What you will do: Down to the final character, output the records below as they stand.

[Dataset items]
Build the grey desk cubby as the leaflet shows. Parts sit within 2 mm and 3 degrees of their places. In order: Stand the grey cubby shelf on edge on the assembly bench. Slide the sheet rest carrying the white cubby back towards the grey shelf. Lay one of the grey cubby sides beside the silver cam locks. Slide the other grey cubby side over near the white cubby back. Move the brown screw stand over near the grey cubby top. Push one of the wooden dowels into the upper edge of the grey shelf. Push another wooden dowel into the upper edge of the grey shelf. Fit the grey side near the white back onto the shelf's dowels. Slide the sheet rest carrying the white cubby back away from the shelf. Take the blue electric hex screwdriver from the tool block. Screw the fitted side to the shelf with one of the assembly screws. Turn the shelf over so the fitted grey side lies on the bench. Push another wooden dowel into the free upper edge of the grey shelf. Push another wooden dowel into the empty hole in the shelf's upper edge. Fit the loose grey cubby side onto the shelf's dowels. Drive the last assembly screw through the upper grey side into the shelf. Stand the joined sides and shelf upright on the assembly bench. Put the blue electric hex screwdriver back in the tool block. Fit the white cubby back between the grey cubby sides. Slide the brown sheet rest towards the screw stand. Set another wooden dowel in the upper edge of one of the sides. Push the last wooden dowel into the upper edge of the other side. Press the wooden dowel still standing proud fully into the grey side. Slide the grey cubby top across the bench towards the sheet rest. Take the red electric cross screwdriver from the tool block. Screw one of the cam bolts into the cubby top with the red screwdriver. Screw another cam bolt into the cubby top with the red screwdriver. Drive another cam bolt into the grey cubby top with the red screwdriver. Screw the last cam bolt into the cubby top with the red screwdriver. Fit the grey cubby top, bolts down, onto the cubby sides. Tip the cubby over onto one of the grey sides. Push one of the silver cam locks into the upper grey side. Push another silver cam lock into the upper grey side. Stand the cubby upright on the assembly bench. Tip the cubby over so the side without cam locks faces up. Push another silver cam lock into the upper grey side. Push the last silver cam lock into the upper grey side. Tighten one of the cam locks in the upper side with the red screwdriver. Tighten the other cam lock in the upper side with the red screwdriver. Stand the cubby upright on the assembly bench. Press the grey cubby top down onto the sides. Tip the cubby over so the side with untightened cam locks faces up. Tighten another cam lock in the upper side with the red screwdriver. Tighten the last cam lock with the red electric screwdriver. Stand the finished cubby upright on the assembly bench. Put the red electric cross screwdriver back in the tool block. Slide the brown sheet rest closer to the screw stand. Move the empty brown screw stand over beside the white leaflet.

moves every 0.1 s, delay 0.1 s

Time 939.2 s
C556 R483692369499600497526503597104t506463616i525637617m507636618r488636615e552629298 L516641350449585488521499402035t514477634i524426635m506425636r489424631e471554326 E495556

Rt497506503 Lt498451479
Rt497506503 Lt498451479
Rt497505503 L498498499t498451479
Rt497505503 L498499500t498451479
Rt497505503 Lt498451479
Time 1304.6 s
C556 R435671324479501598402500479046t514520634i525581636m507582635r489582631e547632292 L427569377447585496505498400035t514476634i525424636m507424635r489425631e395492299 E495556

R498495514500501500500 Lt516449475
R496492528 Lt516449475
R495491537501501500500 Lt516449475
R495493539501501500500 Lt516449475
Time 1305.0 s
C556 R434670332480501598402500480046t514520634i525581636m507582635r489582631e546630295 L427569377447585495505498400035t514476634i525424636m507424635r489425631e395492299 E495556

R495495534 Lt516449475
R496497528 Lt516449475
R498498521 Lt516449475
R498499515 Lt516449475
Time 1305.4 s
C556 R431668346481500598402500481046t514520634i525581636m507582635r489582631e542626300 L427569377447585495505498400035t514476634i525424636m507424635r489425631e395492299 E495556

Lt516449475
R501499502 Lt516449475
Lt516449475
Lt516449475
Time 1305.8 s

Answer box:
Build the grey desk cubby as the leaflet shows. Parts sit within 2 mm and 3 degrees of their places. In order: Stand the grey cubby shelf on edge on the assembly bench. Slide the sheet rest carrying the white cubby back towards the grey shelf. Lay one of the grey cubby sides beside the silver cam locks. Slide the other grey cubby side over near the white cubby back. Move the brown screw stand over near the grey cubby top. Push one of the wooden dowels into the upper edge of the grey shelf. Push another wooden dowel into the upper edge of the grey shelf. Fit the grey side near the white back onto the shelf's dowels. Slide the sheet rest carrying the white cubby back away from the shelf. Take the blue electric hex screwdriver from the tool block. Screw the fitted side to the shelf with one of the assembly screws. Turn the shelf over so the fitted grey side lies on the bench. Push another wooden dowel into the free upper edge of the grey shelf. Push another wooden dowel into the empty hole in the shelf's upper edge. Fit the loose grey cubby side onto the shelf's dowels. Drive the last assembly screw through the upper grey side into the shelf. Stand the joined sides and shelf upright on the assembly bench. Put the blue electric hex screwdriver back in the tool block. Fit the white cubby back between the grey cubby sides. Slide the brown sheet rest towards the screw stand. Set another wooden dowel in the upper edge of one of the sides. Push the last wooden dowel into the upper edge of the other side. Press the wooden dowel still standing proud fully into the grey side. Slide the grey cubby top across the bench towards the sheet rest. Take the red electric cross screwdriver from the tool block. Screw one of the cam bolts into the cubby top with the red screwdriver. Screw another cam bolt into the cubby top with the red screwdriver. Drive another cam bolt into the grey cubby top with the red screwdriver. Screw the last cam bolt into the cubby top with the red screwdriver. Fit the grey cubby top, bolts down, onto the cubby sides. Tip the cubby over onto one of the grey sides. Push one of the silver cam locks into the upper grey side. Push another silver cam lock into the upper grey side. Stand the cubby upright on the assembly bench. Tip the cubby over so the side without cam locks faces up. Push another silver cam lock into the upper grey side. Push the last silver cam lock into the upper grey side. Tighten one of the cam locks in the upper side with the red screwdriver. Tighten the other cam lock in the upper side with the red screwdriver. Stand the cubby upright on the assembly bench. Press the grey cubby top down onto the sides. Tip the cubby over so the side with untightened cam locks faces up. Tighten another cam lock in the upper side with the red screwdriver. Tighten the last cam lock with the red electric screwdriver. Stand the finished cubby upright on the assembly bench. Put the red electric cross screwdriver back in the tool block. Slide the brown sheet rest closer to the screw stand. Move the empty brown screw stand over beside the white leaflet.

moves every 0.1 s, delay 0.1 s

Time 939.2 s
C556 R483692369499600497526503597104t506463616i525637617m507636618r488636615e552629298 L516641350449585488521499402035t514477634i524426635m506425636r489424631e471554326 E495556

Rt497506503 Lt498451479
Rt497506503 Lt498451479
Rt497505503 L498498499t498451479
Rt497505503 L498499500t498451479
Rt497505503 Lt498451479
Time 1304.6 s
C556 R435671324479501598402500479046t514520634i525581636m507582635r489582631e547632292 L427569377447585496505498400035t514476634i525424636m507424635r489425631e395492299 E495556

R498495514500501500500 Lt516449475
R496492528 Lt516449475
R495491537501501500500 Lt516449475
R495493539501501500500 Lt516449475
Time 1305.0 s
C556 R434670332480501598402500480046t514520634i525581636m507582635r489582631e546630295 L427569377447585495505498400035t514476634i525424636m507424635r489425631e395492299 E495556

R495495534 Lt516449475
R496497528 Lt516449475
R498498521 Lt516449475
R498499515 Lt516449475
Time 1305.4 s
C556 R431668346481500598402500481046t514520634i525581636m507582635r489582631e542626300 L427569377447585495505498400035t514476634i525424636m507424635r489425631e395492299 E495556

Lt516449475
R501499502 Lt516449475
Lt516449475
Lt516449475
Time 1305.8 s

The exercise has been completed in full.